When interacting with mindless processes, automated or not, I feel my time is being wasted and I am being disrespected. Sometimes, although I may clearly see both the problem and a potential solution, I may be subjected to a ridiculous script. Here’s a recent example: new callers to my cell phone are being sent directly to voice mail, without my phone ever ringing. I have spent considerable time with one of the major telecom companies trying to address this issue. The phone company attempted to call me ten times, each time being sent to voicemail. That’s right—even the phone company couldn’t call me. Eventually, after spending many hours over multiple days with online scripted chats and phone calls, I got to a live person. I explained my understanding of the situation, and he fixed it in ten seconds.
I have had many conversations with AI; it never once wasted my time or disrespected me. I asked an AI how to break through the phone company’s system to get to a real person, and it told me explicitly how to do it. I followed its directions, and the lingering, frustrating, time-wasting problem was instantly solved. This alerted me to AI’s potential to improve these types of interactions.

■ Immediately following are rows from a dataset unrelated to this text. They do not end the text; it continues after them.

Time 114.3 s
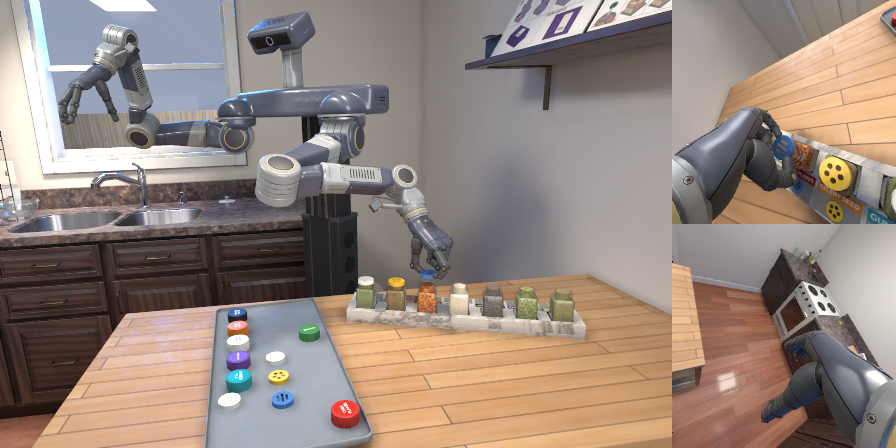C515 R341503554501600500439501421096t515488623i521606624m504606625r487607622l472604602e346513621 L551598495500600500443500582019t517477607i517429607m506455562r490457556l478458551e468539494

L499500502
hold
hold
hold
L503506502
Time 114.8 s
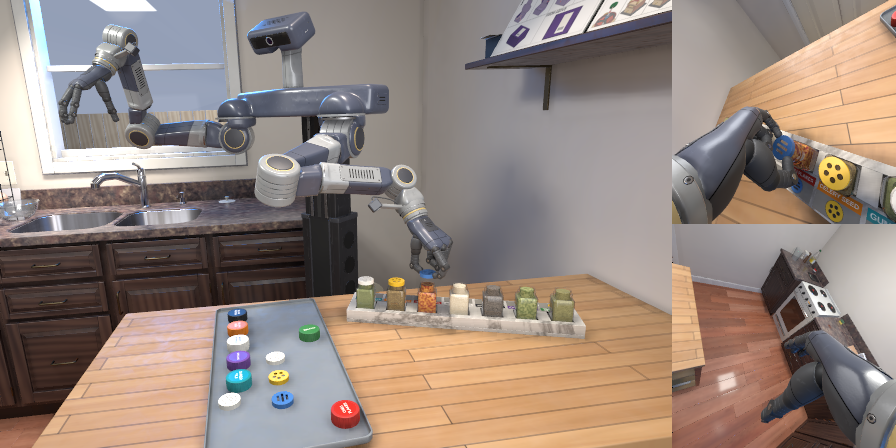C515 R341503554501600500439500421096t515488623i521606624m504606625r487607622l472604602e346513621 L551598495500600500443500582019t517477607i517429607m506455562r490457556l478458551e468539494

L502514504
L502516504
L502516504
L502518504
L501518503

Here is another example of how I use AI, which saves me an incredible amount of time, effort, and frustration. As a composer, I use a scoring notation program called Sibelius. It has been around since 1993 and is now the most widely used application for notation. Unfortunately, over the years, several changes of ownership have degraded the customer service experience. The instruction manual has grown from 140 to 762 pages long. The user interface has changed enough times to confuse all the professors who use it to teach. Almost every member of the development team that created this powerful and complex software has left. The YouTube tutorials and the online forums contradict each other. Communicating with the company is unforgivably frustrating.
I tried an experiment. I asked ChatGPT to read the entire 762-page manual and then asked it how to accomplish specific tasks. It instantly provided clear instructions on how to proceed, and when I found contradictions, I asked it, “Are you sure about that?” Then it went off and read all of the forums and tutorials, searched for videos, provided references, and got me on track in minutes instead of hours. Furthermore, I do not have to type in these questions but can speak them, and ChatGPT can speak back to me while I am using the app, so it is like having a consultant with me who is far more knowledgeable than any human.
I have since tried this experiment with other powerful, complicated software, as I seem to have multiple apps with hundreds-page manuals. ChatGPT listens to what I am requesting, answers the questions, and even remembers the context within which I am asking them, which makes me feel like it knows who I am far more than any of the companies I try to get answers from.
I think this will result in people replacing Google as their search engine with AI large language models (LLM). If Google does not respond, it will suffer greatly financially as the value of what it delivers in a Google search is far less than what an AI LLM delivers.
The next time you try to use even Word, Excel, or PowerPoint, all of which have gigantic manuals, and have something you want to know how to do, ask an AI. You will be surprised at how much faster this is than either asking Google or trying to read the manual yourself.